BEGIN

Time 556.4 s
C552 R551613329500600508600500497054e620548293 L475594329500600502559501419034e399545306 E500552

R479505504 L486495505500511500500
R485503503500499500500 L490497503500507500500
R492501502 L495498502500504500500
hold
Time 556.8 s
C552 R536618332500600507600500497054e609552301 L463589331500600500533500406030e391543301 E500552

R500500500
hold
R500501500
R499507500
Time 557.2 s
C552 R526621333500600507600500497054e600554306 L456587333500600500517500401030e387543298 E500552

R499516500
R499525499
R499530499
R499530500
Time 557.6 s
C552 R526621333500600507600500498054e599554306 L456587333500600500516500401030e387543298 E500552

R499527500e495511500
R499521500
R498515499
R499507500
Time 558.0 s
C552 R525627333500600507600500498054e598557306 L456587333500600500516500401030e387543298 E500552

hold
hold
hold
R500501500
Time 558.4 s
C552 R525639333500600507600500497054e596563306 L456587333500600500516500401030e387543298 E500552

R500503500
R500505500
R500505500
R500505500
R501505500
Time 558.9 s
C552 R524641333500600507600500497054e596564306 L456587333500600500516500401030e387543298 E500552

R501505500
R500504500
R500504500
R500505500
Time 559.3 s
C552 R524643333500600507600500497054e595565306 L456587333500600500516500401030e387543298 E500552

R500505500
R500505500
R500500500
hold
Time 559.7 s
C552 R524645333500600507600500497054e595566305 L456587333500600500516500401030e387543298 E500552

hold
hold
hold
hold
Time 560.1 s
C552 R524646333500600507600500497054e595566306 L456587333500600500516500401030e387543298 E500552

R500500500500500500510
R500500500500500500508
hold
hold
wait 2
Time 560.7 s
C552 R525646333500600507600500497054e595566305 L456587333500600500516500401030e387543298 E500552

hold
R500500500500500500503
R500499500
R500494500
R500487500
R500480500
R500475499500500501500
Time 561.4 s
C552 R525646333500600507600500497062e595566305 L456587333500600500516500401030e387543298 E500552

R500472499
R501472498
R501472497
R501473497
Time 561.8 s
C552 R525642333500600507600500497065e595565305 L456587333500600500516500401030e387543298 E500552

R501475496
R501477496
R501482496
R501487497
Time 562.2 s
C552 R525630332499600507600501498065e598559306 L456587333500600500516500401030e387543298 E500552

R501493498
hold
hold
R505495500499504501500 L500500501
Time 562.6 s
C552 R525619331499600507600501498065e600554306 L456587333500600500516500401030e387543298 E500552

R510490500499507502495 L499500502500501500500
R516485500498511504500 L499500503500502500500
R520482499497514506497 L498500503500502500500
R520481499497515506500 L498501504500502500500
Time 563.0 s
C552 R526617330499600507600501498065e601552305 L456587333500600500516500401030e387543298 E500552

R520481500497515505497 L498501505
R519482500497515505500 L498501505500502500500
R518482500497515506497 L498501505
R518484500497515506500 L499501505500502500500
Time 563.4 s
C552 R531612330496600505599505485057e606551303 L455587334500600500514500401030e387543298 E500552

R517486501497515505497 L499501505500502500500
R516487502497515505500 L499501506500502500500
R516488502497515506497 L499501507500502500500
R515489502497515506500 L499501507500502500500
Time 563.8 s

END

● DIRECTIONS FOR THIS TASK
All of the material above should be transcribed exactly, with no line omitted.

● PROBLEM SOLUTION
Time 556.4 s
C552 R551613329500600508600500497054e620548293 L475594329500600502559501419034e399545306 E500552

R479505504 L486495505500511500500
R485503503500499500500 L490497503500507500500
R492501502 L495498502500504500500
hold
Time 556.8 s
C552 R536618332500600507600500497054e609552301 L463589331500600500533500406030e391543301 E500552

R500500500
hold
R500501500
R499507500
Time 557.2 s
C552 R526621333500600507600500497054e600554306 L456587333500600500517500401030e387543298 E500552

R499516500
R499525499
R499530499
R499530500
Time 557.6 s
C552 R526621333500600507600500498054e599554306 L456587333500600500516500401030e387543298 E500552

R499527500e495511500
R499521500
R498515499
R499507500
Time 558.0 s
C552 R525627333500600507600500498054e598557306 L456587333500600500516500401030e387543298 E500552

hold
hold
hold
R500501500
Time 558.4 s
C552 R525639333500600507600500497054e596563306 L456587333500600500516500401030e387543298 E500552

R500503500
R500505500
R500505500
R500505500
R501505500
Time 558.9 s
C552 R524641333500600507600500497054e596564306 L456587333500600500516500401030e387543298 E500552

R501505500
R500504500
R500504500
R500505500
Time 559.3 s
C552 R524643333500600507600500497054e595565306 L456587333500600500516500401030e387543298 E500552

R500505500
R500505500
R500500500
hold
Time 559.7 s
C552 R524645333500600507600500497054e595566305 L456587333500600500516500401030e387543298 E500552

hold
hold
hold
hold
Time 560.1 s
C552 R524646333500600507600500497054e595566306 L456587333500600500516500401030e387543298 E500552

R500500500500500500510
R500500500500500500508
hold
hold
wait 2
Time 560.7 s
C552 R525646333500600507600500497054e595566305 L456587333500600500516500401030e387543298 E500552

hold
R500500500500500500503
R500499500
R500494500
R500487500
R500480500
R500475499500500501500
Time 561.4 s
C552 R525646333500600507600500497062e595566305 L456587333500600500516500401030e387543298 E500552

R500472499
R501472498
R501472497
R501473497
Time 561.8 s
C552 R525642333500600507600500497065e595565305 L456587333500600500516500401030e387543298 E500552

R501475496
R501477496
R501482496
R501487497
Time 562.2 s
C552 R525630332499600507600501498065e598559306 L456587333500600500516500401030e387543298 E500552

R501493498
hold
hold
R505495500499504501500 L500500501
Time 562.6 s
C552 R525619331499600507600501498065e600554306 L456587333500600500516500401030e387543298 E500552

R510490500499507502495 L499500502500501500500
R516485500498511504500 L499500503500502500500
R520482499497514506497 L498500503500502500500
R520481499497515506500 L498501504500502500500
Time 563.0 s
C552 R526617330499600507600501498065e601552305 L456587333500600500516500401030e387543298 E500552

R520481500497515505497 L498501505
R519482500497515505500 L498501505500502500500
R518482500497515506497 L498501505
R518484500497515506500 L499501505500502500500
Time 563.4 s
C552 R531612330496600505599505485057e606551303 L455587334500600500514500401030e387543298 E500552

R517486501497515505497 L499501505500502500500
R516487502497515505500 L499501506500502500500
R516488502497515506497 L499501507500502500500
R515489502497515506500 L499501507500502500500
Time 563.8 s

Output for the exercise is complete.